Figure 2 The catalytic centre of the native XFEL-determined structure of photosystem II (two-flash data set; PDB entry 5gti) showing details of the CaMn4O5 cluster and the surrounding residues assigned at 2.35 Å resolution. Coordination bonds are shown in red and hydrogen bonds in black; residues are colour-coded according to the chain identifier. Manganese ions are shown as lilac spheres, the calcium ion as a green sphere, and waters and O atoms as small red spheres.
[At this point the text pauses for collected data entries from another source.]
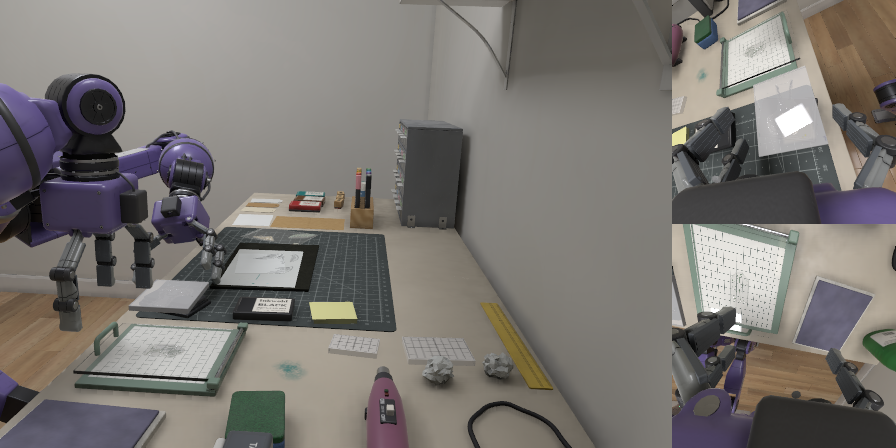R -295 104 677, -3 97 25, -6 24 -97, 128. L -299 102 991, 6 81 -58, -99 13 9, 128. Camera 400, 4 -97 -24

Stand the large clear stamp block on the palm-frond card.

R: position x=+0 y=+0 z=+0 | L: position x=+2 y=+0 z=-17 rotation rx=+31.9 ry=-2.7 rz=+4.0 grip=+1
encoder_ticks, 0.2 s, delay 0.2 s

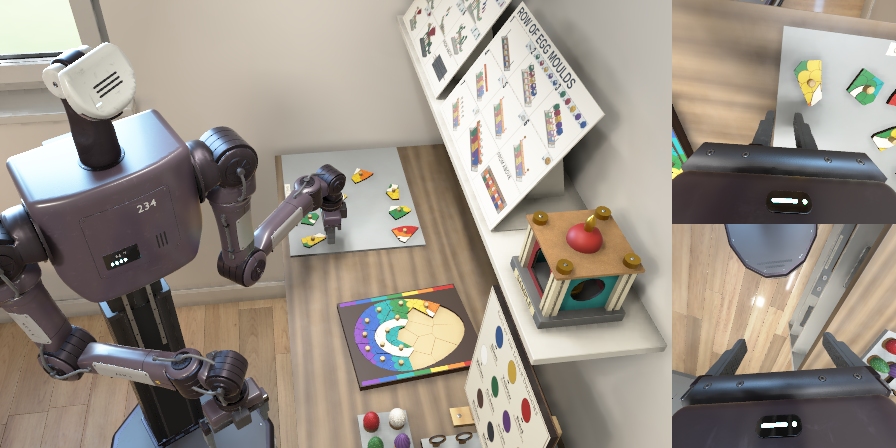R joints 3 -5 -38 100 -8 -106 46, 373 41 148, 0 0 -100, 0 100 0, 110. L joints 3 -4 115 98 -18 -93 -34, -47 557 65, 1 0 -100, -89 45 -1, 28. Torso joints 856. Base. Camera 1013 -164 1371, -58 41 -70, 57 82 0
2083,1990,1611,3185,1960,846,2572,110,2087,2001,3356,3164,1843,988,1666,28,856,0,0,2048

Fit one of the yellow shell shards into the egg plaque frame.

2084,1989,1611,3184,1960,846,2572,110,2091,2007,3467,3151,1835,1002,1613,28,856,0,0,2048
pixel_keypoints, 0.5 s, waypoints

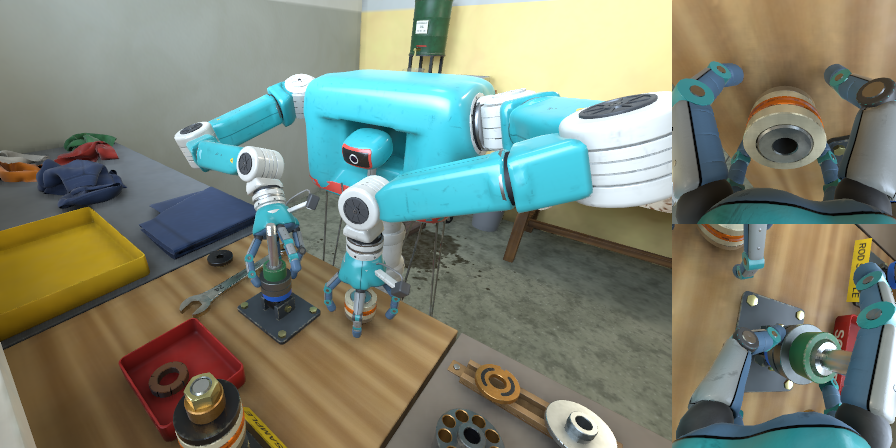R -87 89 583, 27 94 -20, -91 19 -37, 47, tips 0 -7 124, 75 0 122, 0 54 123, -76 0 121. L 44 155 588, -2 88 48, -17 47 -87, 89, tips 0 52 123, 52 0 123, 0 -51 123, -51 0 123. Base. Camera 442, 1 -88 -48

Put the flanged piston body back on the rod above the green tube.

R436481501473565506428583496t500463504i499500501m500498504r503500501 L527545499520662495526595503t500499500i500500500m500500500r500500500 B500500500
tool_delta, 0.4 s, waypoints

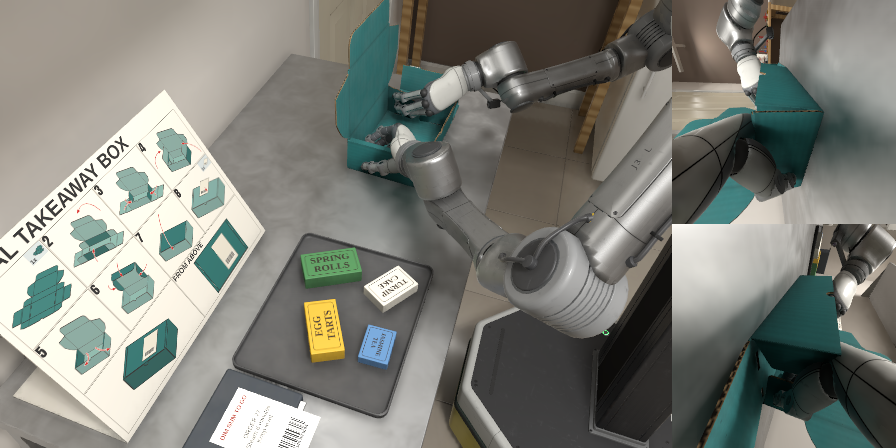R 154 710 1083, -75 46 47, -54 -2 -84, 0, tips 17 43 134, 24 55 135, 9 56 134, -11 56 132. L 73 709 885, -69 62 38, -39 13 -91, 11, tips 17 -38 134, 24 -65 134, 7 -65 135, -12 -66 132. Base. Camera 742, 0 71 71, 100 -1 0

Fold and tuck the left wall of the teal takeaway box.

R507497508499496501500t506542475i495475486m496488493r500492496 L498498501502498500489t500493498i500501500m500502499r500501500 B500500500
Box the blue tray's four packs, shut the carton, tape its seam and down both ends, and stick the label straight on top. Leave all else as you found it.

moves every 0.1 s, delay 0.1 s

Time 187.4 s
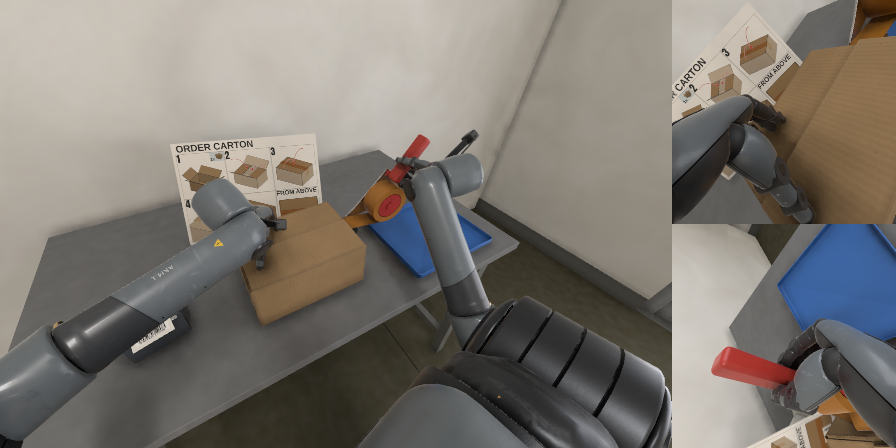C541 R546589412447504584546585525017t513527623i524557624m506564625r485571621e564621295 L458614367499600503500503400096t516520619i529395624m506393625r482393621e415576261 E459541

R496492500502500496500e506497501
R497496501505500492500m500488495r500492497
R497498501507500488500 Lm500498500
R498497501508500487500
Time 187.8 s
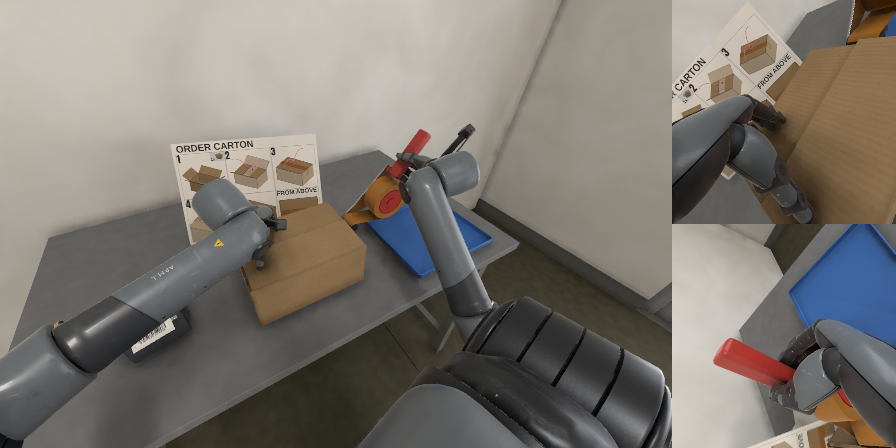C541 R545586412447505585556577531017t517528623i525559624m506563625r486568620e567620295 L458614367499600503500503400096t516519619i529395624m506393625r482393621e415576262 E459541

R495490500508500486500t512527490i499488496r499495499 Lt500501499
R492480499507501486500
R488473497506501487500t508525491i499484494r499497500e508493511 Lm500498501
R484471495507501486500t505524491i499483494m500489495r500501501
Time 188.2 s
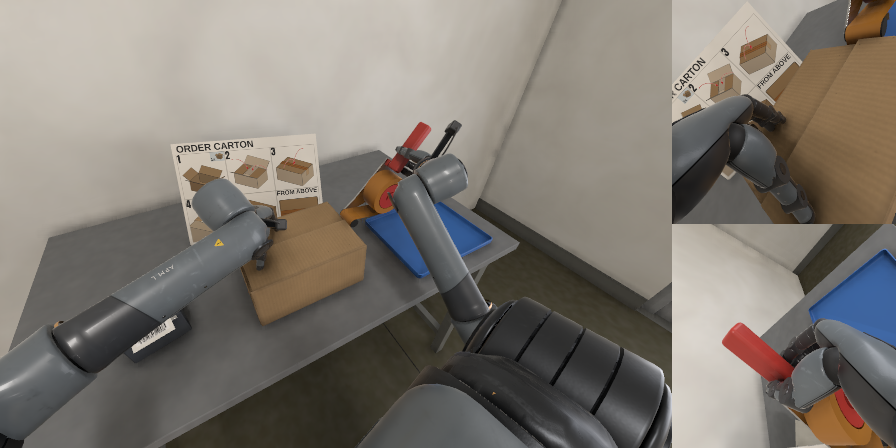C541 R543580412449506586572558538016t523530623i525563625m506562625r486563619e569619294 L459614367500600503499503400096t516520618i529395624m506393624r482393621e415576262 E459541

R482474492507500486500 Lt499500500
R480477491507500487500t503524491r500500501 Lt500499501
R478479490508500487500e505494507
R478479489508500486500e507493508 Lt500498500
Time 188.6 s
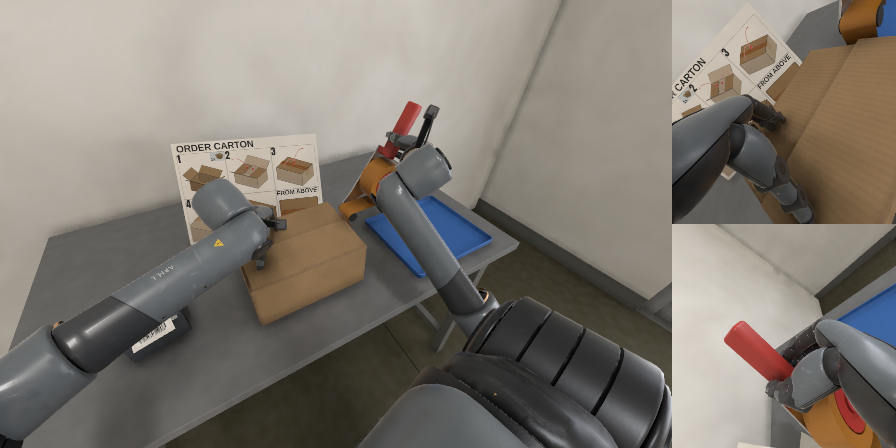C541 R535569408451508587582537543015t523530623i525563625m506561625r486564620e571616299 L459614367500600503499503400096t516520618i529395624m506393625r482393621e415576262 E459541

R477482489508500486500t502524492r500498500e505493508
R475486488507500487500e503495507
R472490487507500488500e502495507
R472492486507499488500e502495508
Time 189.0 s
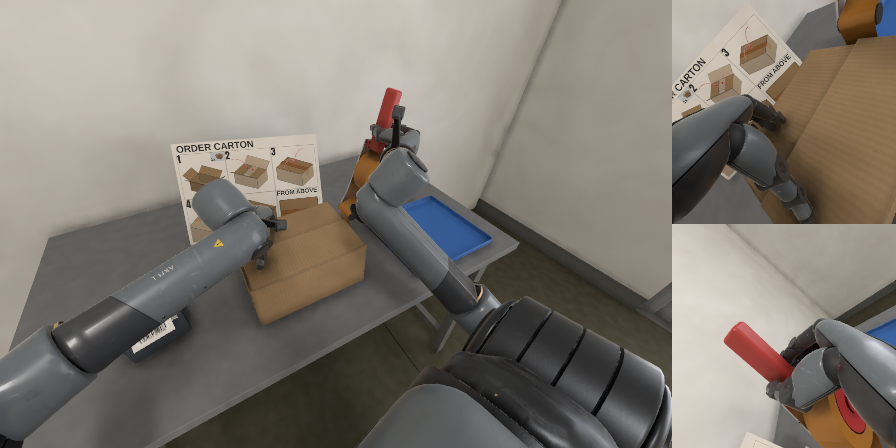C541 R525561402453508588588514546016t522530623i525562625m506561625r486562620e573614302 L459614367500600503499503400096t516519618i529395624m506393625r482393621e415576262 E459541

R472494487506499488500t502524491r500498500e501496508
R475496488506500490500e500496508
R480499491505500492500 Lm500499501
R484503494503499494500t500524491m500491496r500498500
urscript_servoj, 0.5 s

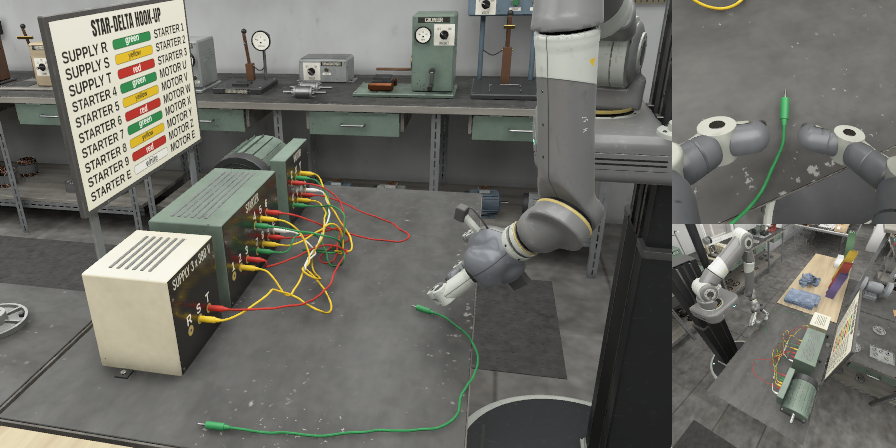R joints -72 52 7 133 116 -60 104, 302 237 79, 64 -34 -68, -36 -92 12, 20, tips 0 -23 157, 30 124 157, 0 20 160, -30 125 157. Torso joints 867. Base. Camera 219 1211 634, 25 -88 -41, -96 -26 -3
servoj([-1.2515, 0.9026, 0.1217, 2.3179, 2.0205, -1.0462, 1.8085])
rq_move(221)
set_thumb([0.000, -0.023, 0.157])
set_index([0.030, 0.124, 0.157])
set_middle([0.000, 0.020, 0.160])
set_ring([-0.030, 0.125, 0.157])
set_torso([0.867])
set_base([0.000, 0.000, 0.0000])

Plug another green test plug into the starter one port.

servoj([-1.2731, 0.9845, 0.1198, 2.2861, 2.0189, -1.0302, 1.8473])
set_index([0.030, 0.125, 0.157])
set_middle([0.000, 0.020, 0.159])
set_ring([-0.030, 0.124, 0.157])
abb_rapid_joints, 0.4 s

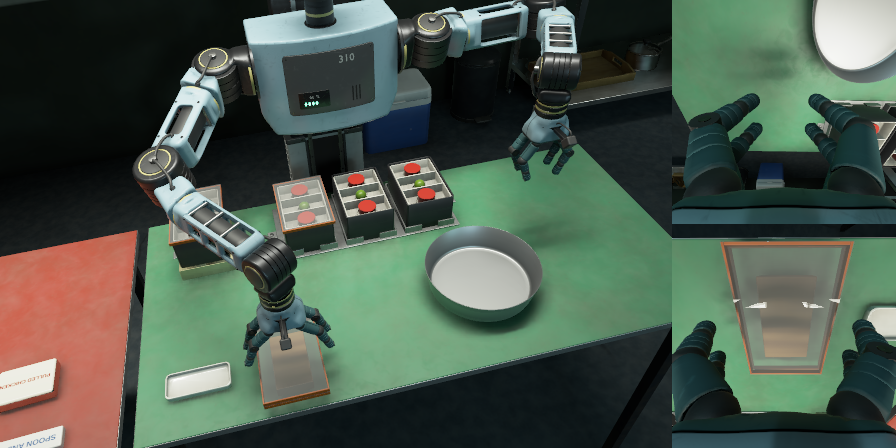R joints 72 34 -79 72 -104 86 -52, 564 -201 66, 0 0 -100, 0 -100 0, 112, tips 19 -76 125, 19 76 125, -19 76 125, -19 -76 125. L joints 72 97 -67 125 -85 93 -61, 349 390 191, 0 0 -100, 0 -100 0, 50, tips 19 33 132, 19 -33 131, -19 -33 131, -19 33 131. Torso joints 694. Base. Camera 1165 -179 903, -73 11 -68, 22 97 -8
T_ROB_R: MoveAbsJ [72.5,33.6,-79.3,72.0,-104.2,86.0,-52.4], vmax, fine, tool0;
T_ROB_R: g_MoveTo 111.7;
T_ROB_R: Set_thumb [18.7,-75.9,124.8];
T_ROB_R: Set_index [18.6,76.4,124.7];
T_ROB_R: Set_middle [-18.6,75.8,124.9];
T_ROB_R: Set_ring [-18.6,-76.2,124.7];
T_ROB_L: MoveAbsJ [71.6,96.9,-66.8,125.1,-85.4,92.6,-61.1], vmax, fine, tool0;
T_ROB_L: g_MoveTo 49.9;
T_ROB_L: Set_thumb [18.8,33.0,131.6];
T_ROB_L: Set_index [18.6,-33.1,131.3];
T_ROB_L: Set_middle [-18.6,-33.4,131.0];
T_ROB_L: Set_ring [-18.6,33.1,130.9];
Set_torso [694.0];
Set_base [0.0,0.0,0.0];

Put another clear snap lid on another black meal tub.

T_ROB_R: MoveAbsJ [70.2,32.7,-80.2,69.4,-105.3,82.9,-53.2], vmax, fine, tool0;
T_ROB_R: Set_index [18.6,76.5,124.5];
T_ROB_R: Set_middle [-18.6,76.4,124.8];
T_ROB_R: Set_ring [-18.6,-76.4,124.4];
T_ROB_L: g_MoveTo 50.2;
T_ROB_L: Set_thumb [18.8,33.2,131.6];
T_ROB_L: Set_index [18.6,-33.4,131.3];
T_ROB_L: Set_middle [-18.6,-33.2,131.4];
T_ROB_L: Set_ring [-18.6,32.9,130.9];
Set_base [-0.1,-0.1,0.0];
2.2. Copper nitrite reductase in denitrification

Copper nitrite reductases (CuNiRs) perform the first committed step of denitrification (NO₂⁻ + e⁻ + 2H⁺ ↔ NO + H₂O) and have been extensively studied over the last 25 years using SR crystallography. CuNiR was the first copper protein for which a structure was determined at atomic resolution (Ellis et al., 2003), i.e. with a resolution of better than 1.2 Å, the resolution at which carbon–carbon bonds can be resolved. Denitrification is not only important from a bioenergetics perspective, but it is also crucial in terrestrial and oceanic nitrogen cycling and makes a significantly increasing contribution to global warming by the release of N₂O, an ozone-depleting and greenhouse gas that is some 300-fold more potent than CO₂.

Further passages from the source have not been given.